Titled "Guns, gumption and government," McGlew argues that an armed professor at Virginia Tech would have, or at the least, could have, prevented many more deaths by shooting the shooter.
The best defense against a gun is a gun! One armed professor at Virginia Tech would have saved many lives. Sounds radical but we are in a crisis because of loose laws on gun ownership, and the easy availability of all kinds of guns and ammunition.
To me, it doesn't sound radical at all. Rather, it is reminiscent of the Hammurabi Code of an eye for an eye and a tooth for a tooth. Surely, McGlew isn't suggesting society regress to Babylonian law?
He goes on and says evil is a reality and we are feeding the evil among us with music, movies, TV and the ever-expanding world of pornography. Without the stabilizing influence of faith in the one true God, people are spinning out of control.
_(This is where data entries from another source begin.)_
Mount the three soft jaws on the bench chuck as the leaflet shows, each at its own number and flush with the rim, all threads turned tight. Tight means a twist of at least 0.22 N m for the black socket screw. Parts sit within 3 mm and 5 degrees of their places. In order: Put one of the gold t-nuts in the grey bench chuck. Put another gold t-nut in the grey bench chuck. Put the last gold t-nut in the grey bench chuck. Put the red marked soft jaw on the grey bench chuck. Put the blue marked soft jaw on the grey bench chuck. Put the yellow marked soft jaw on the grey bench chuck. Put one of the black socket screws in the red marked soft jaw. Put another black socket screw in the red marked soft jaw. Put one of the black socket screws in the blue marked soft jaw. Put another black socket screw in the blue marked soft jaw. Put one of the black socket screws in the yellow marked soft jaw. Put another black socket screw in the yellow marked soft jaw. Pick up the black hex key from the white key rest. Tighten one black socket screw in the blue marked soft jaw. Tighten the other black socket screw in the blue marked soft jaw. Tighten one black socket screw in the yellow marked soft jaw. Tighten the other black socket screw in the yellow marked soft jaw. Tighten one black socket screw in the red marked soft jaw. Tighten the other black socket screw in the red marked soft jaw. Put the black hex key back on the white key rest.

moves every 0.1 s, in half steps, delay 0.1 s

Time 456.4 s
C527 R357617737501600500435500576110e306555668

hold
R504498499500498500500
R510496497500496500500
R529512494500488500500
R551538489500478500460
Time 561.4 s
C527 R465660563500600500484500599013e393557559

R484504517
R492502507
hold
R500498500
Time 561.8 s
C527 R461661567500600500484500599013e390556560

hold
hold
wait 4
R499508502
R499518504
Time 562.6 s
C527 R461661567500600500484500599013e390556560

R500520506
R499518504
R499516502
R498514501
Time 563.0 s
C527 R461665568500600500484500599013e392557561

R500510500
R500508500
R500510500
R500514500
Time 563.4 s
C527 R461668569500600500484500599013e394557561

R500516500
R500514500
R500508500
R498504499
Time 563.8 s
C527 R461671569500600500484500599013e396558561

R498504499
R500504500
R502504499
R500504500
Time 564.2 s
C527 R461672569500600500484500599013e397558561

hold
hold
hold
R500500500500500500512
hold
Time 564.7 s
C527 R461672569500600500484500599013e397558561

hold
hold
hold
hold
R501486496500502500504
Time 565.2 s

I saw this one coming, as the op-ed's byline indicates McGlew is a semi-retired minister, so God forbid, of course mass media and porn are to blame for gun-crazy individuals.
Next up in the series is Amesbury resident Andrew Shirshac who wrote this letter to the editor on May 7, 2008 with the title, "Guns are not the answer."
Shirshac directly responds to the former minister and says, Evil is certainly a fair description of certain acts, but they are committed by people, just people. People shaped by experience, other people, and sometimes mental illness. Massacre-scale violence is often committed by very sick people. Shooting them would end the specific situation, but is that the best general prescription?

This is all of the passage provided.